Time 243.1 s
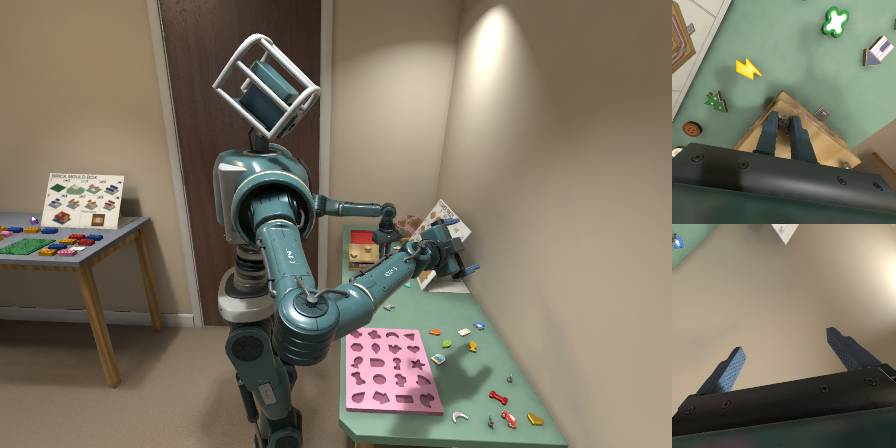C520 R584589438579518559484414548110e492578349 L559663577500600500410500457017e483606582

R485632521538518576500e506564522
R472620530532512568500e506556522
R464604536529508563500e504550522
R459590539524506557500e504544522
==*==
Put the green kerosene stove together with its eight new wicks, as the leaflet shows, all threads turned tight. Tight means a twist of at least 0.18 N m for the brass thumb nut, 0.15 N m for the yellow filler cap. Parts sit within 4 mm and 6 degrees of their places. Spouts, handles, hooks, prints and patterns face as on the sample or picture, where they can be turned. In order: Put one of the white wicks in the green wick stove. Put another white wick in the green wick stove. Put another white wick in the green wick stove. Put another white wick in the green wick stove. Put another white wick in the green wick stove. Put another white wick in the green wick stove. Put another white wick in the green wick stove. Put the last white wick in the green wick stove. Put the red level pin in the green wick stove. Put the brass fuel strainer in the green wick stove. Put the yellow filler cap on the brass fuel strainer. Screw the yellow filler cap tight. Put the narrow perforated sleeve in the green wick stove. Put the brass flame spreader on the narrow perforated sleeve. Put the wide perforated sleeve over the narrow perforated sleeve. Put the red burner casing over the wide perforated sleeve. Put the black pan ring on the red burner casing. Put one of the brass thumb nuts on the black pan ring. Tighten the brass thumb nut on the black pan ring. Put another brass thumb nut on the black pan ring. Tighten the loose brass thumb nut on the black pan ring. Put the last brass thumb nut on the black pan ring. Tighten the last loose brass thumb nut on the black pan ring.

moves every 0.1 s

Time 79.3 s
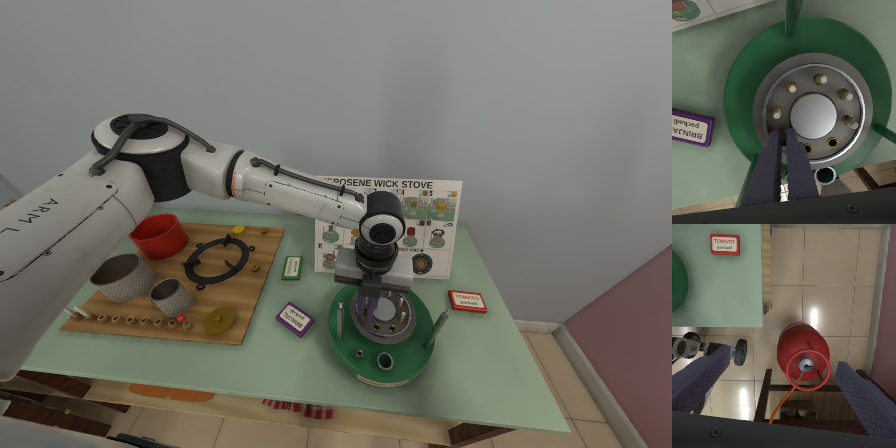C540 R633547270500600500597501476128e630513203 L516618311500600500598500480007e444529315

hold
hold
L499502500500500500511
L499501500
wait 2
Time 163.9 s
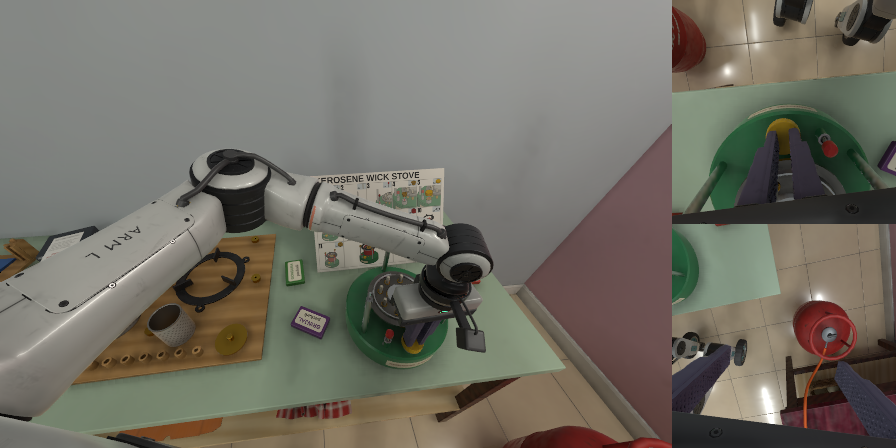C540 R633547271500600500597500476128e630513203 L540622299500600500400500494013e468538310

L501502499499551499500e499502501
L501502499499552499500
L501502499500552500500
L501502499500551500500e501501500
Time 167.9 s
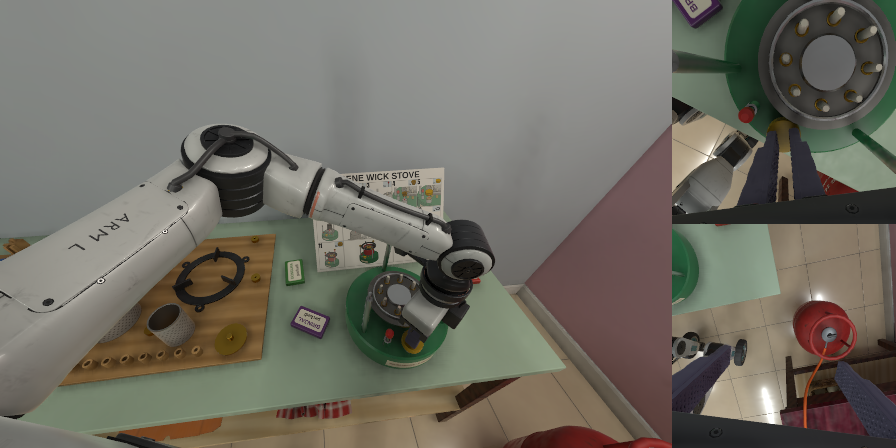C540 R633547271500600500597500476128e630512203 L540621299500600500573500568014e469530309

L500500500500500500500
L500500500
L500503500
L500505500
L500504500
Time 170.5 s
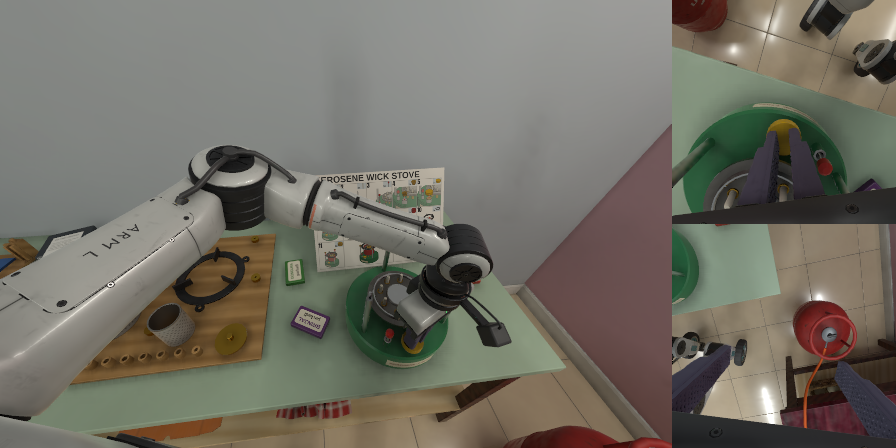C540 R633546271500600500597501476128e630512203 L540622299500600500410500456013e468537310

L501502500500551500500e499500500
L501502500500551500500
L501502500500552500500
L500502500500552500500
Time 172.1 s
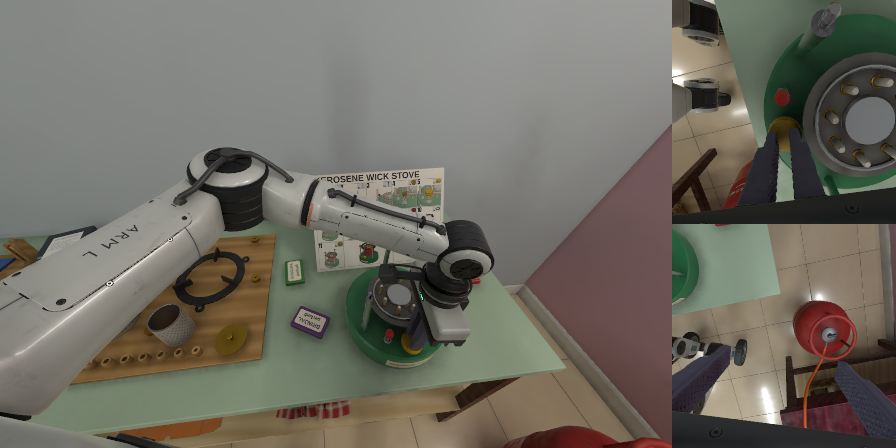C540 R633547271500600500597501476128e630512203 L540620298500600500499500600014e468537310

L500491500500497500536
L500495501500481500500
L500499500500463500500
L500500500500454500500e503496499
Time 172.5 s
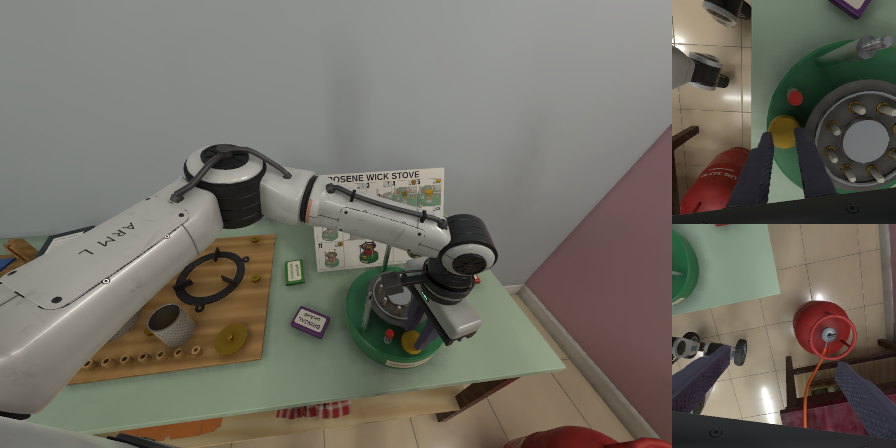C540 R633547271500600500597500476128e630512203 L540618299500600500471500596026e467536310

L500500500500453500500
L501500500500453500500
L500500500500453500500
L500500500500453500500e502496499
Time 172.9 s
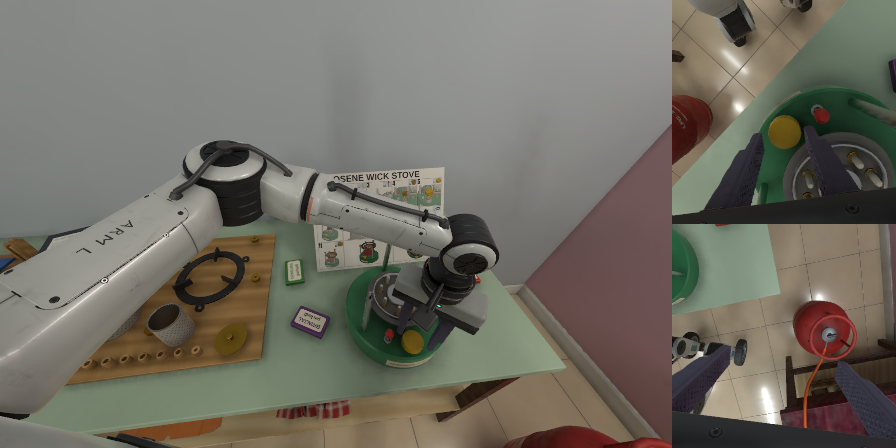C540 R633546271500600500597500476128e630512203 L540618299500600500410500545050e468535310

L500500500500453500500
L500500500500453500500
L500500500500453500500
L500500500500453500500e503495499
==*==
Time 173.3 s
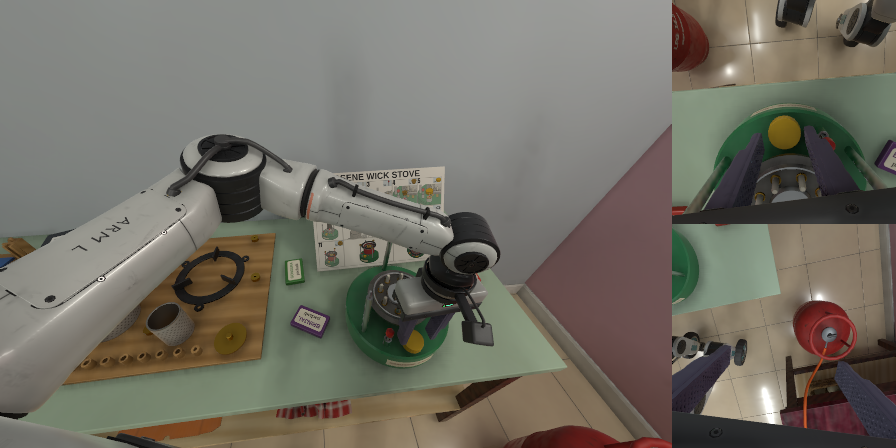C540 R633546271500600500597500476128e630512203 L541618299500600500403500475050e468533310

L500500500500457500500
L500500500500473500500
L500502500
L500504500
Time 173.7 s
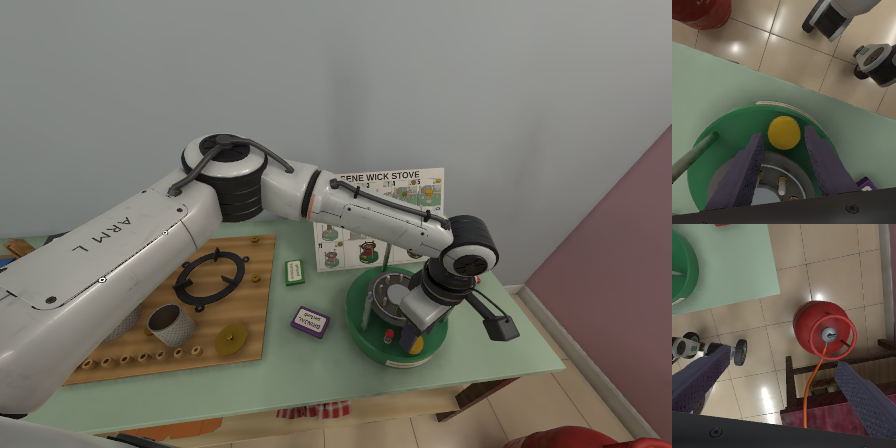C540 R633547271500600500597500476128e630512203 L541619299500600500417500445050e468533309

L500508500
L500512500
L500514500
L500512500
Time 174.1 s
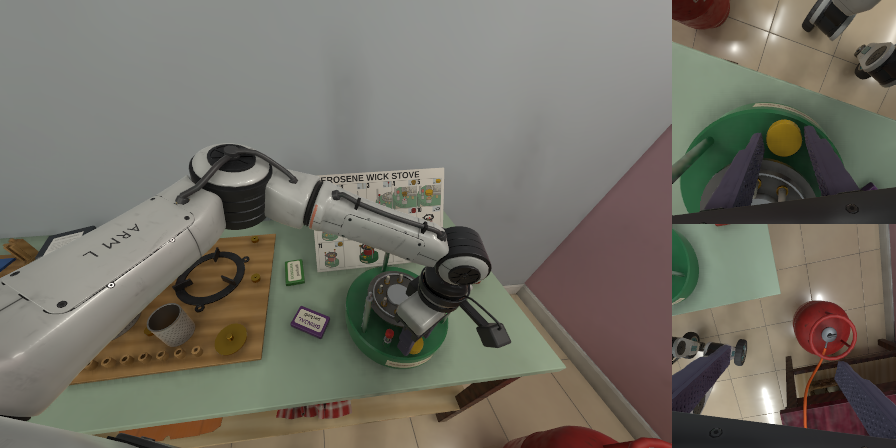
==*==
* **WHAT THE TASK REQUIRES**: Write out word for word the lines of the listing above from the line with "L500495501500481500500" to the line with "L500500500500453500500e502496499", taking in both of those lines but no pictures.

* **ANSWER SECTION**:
L500495501500481500500
L500499500500463500500
L500500500500454500500e503496499
Time 172.5 s
C540 R633547271500600500597500476128e630512203 L540618299500600500471500596026e467536310

L500500500500453500500
L501500500500453500500
L500500500500453500500
L500500500500453500500e502496499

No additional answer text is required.